Approved by the Transportation Policy Committee on March 29, 2023
Approved by the Public Policy and Practice Committee on April 19, 2023
Adopted by the Board of Direction on July 22, 2023

Policy

The American Society of Civil Engineers (ASCE) supports public transportation as an essential component of a comprehensive, integrated, multi-modal transportation system for America’s communities. The robust funding, planning, design, construction, operation, and long-term maintenance of public transportation systems is vital to ensuring mobility options for all segments of society. Further, ASCE encourages:

  • Investment by public and private stakeholders to develop more integrated approaches to building, operating, and adapting public transportation infrastructures to rapidly evolving circumstances.
  • Developing and promoting new planning models and engineering codes and standards that help achieve resource-efficient goals and objectives.
  • Helping communities plan and design for transit-oriented development.
  • Repairing and upgrading aging transit infrastructure.
  • Providing the infrastructure needed to facilitate the replacement of aging, diesel powered buses and ferries with low- and no-emission vehicles.
  • Use of existing right-of-way for transit operations, including use of shoulders during peak traffic hours.
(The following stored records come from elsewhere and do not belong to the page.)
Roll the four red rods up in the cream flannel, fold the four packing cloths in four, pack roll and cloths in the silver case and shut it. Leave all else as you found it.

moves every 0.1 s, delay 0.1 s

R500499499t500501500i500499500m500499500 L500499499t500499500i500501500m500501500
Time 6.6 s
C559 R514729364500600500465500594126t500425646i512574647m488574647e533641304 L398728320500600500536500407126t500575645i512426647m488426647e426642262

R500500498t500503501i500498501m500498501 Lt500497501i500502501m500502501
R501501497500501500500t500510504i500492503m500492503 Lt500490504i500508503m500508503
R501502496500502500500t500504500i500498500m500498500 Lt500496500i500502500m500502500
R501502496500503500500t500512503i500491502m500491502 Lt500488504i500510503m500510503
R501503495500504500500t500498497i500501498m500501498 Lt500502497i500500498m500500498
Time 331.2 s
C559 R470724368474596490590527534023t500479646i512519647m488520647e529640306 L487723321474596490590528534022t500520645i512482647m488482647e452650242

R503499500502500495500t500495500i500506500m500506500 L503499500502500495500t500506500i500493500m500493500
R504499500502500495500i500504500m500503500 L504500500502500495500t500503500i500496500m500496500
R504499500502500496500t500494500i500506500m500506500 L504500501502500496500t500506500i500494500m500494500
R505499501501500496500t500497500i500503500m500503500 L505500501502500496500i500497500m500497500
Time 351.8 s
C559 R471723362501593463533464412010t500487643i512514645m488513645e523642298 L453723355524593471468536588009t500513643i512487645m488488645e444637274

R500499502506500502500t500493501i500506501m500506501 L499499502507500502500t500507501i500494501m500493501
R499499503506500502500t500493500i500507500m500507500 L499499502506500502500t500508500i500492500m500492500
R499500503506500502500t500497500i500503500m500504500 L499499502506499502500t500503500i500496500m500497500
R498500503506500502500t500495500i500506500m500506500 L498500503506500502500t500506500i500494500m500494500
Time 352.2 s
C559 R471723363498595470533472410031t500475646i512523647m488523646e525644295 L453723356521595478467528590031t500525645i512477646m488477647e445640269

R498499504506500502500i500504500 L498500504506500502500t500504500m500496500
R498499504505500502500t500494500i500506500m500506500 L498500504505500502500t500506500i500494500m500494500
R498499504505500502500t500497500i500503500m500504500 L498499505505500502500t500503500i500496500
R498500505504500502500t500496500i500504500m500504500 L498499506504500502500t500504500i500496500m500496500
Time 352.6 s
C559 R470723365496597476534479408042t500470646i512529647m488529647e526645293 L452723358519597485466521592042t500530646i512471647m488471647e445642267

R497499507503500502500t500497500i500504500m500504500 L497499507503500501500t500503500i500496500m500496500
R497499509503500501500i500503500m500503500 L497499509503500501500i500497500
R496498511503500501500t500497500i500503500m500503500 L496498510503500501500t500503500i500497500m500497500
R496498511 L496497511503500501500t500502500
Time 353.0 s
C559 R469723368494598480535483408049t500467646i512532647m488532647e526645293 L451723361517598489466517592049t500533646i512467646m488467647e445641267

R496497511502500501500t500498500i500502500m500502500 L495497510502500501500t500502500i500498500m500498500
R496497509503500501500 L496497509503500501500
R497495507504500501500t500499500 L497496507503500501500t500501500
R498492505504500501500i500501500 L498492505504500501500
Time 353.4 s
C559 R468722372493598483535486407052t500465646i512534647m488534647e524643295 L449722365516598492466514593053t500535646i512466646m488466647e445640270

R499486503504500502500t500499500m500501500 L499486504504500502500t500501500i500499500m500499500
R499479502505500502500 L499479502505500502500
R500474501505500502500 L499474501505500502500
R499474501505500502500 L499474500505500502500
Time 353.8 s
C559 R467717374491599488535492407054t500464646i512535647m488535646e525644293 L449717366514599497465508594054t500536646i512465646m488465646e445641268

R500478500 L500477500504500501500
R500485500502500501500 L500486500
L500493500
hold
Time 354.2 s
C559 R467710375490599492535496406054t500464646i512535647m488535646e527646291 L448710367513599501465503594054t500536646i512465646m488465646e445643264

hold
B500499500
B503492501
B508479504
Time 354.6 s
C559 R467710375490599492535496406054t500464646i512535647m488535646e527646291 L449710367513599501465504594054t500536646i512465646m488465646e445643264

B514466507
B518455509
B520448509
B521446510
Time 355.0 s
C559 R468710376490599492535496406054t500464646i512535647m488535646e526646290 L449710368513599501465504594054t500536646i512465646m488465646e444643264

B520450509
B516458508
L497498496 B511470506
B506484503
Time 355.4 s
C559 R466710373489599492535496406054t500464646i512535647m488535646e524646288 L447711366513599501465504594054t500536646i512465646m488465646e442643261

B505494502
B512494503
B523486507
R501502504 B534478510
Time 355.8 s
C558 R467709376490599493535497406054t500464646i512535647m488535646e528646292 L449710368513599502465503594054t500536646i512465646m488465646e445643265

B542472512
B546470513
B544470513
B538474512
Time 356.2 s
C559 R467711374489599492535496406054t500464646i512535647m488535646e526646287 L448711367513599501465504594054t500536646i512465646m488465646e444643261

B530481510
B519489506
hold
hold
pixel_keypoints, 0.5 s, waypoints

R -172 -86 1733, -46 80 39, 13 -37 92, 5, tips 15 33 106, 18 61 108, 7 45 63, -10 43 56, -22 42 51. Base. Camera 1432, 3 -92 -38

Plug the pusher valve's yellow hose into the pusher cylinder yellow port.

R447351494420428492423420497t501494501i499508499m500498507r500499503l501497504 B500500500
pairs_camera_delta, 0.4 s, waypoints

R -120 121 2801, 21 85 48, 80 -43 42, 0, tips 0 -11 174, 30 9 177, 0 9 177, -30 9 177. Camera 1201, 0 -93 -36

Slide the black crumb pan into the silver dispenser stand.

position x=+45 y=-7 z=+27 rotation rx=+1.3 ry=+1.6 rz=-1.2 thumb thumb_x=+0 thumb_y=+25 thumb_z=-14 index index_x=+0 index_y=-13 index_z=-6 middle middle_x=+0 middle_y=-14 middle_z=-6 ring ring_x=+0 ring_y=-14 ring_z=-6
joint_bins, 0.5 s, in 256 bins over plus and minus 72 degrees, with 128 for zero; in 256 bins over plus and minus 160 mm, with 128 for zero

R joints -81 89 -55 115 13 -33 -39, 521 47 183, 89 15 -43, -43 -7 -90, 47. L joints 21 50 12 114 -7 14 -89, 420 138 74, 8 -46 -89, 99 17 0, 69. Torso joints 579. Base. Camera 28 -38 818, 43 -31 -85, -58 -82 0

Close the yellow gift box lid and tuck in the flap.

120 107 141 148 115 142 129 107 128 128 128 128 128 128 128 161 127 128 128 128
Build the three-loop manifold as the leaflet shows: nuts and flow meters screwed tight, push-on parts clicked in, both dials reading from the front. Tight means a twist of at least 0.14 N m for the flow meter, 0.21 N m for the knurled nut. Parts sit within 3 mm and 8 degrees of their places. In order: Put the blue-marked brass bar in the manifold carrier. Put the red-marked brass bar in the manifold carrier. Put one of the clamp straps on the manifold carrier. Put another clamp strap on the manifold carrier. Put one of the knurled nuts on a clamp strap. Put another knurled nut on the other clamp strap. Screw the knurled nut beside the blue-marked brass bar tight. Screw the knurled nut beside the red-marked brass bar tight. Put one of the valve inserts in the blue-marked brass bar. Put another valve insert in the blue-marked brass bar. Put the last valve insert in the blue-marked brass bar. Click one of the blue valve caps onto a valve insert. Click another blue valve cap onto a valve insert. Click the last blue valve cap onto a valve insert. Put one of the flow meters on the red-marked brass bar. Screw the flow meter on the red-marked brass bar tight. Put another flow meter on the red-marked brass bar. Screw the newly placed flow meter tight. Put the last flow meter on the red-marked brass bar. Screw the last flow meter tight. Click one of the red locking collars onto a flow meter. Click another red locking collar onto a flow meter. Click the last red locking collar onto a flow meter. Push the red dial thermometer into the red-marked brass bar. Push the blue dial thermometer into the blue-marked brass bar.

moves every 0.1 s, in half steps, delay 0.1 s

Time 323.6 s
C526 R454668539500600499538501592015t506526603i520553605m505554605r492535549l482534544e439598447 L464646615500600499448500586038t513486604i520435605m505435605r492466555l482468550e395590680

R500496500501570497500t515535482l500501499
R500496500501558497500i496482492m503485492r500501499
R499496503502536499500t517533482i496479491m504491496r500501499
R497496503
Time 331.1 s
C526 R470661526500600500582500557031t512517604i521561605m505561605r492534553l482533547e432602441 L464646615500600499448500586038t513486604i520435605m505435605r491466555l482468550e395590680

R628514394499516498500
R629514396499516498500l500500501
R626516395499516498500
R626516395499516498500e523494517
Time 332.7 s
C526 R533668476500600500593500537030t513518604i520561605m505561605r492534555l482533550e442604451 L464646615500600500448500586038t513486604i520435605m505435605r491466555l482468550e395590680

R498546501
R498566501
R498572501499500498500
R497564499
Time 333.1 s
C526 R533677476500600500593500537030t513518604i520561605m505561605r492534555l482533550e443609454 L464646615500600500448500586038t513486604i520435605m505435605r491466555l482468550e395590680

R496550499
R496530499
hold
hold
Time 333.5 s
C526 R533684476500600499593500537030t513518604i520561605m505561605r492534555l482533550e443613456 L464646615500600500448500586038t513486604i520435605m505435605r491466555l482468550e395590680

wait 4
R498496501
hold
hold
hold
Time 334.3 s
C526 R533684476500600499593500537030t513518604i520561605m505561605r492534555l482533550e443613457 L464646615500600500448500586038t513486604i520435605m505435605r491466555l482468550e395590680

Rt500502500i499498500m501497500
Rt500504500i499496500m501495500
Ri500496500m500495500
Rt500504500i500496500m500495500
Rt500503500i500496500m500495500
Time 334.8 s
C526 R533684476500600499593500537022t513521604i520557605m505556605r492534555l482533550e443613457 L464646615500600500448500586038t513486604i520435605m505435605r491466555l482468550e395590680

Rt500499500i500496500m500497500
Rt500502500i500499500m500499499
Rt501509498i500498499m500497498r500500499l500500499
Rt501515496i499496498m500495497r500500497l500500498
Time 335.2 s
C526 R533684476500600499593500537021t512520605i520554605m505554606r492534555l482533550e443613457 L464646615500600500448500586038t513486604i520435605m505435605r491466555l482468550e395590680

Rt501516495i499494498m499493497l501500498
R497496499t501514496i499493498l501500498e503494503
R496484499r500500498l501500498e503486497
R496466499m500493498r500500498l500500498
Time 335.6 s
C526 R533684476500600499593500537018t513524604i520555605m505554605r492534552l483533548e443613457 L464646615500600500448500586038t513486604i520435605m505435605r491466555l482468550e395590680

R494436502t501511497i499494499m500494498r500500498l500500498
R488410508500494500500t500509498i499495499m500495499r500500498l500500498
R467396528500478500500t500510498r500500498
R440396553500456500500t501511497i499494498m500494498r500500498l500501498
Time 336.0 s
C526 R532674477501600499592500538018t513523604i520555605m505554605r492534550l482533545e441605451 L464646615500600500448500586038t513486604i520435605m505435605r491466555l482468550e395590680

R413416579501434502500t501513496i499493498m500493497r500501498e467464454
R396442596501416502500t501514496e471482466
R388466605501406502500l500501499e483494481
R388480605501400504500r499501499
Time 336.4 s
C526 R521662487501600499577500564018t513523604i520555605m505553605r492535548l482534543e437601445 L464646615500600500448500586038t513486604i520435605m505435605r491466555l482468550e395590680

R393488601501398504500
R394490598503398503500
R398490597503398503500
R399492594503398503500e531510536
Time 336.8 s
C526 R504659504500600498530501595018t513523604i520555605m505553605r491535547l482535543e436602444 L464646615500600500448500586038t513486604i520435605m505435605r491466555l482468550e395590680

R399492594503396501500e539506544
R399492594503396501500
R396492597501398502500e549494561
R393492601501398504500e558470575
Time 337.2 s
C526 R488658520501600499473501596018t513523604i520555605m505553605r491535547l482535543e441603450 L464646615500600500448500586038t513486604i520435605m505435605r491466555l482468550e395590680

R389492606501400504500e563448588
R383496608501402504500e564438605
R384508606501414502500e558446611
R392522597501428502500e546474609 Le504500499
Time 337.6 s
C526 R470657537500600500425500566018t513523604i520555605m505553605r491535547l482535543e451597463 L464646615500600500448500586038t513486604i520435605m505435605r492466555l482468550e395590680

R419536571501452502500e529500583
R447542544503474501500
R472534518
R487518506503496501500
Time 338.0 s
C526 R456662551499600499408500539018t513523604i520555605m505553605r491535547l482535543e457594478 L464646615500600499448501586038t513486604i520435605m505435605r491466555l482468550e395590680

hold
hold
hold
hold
ASCE urges that federal funding for public transportation continues, as a minimum, at fully authorized federal funding levels. Additionally, ASCE supports maintaining the present level of the mass transit account’s share of the federal Highway Trust Fund.

Issue

Public transportation plays a vital role in our nation’s economy, providing essential mobility accessibility to millions of people in urban, suburban, and rural communities. The ASCE 2021 Infrastructure Report Card gave our nation’s transit systems a D-.

Recently, pandemic-related issues have induced significant shifts in trip generation and distribution as well as mode choice, which impacts the conventional approaches to developing and operating public transportation systems. Modeling and implementation of these systems to meet these changes are needed to ensure that they can provide mobility in ways that meet travelers’ needs. Unfortunately, 45% of Americans still have no access to transit systems. As communities rethink these systems, they need assistance to plan and design for transit-oriented design, which could include bus rapid transit lines, first and last mile systems, multi-modal transit hubs, strategically placed ride-sharing lots, providing the space within the public right-of-way to accommodate dedicated lanes and multi-modal and other accessible features to be inclusive of all users regardless of their income or demographic.

Many public transportation systems have a large financial deficit. This may be a result of deferred maintenance needs, operating losses, or a combination of both. Currently, there is a $176 billion transit backlog, a deficit that is expected to grow to more than $270 billion through 2029. Failure to address this shortfall will inevitability reduce service and increase delays. It is important that users have reliability in a system to get them to work, medical appointments, or shopping. The Infrastructure Investment and Jobs Act can assist in decreasing this financial gap. However, the funding needs to be fully appropriated to provide improvements in mobile device-based applications and telecommunications to provide users of all abilities with up-to-date information. Real-time data is essential to users for route and schedule planning, run and wait times, ridership loads, congestion, and multi-mode availability. This will lead to a more reliable system which should encourage more users.

Finally, there has been a greater demand on public transportation agencies to provide greener systems, such as more low or zero emission vehicles as they replace an aging fleet of buses, ferries, and trains. However, the cost of conversion from internal combustion engines to electric propulsion is expensive and requires significant attention and investment in the infrastructure build-out.

Rationale

The benefits of public transportation are numerous and include demand responsive transit programs that provide mobility to elderly individuals and people with disabilities; allow lower income workers and their families accessibility to reach jobs and meet their daily needs; provides commuters the convenience of taking transit, even if they have other transportation choices; provides businesses with greater access to a larger pool of workers who themselves have more reliable commutes; reduces automobile commuters which can result in more efficient goods movement, as well as cleaner air; result in an increase in property values and development potential in high quality transit areas; and provides the safest mode of surface transportation, orders of magnitude safer than automobile use, and as modal shares of transit increase, the aggregate safety of surface transportation also increases.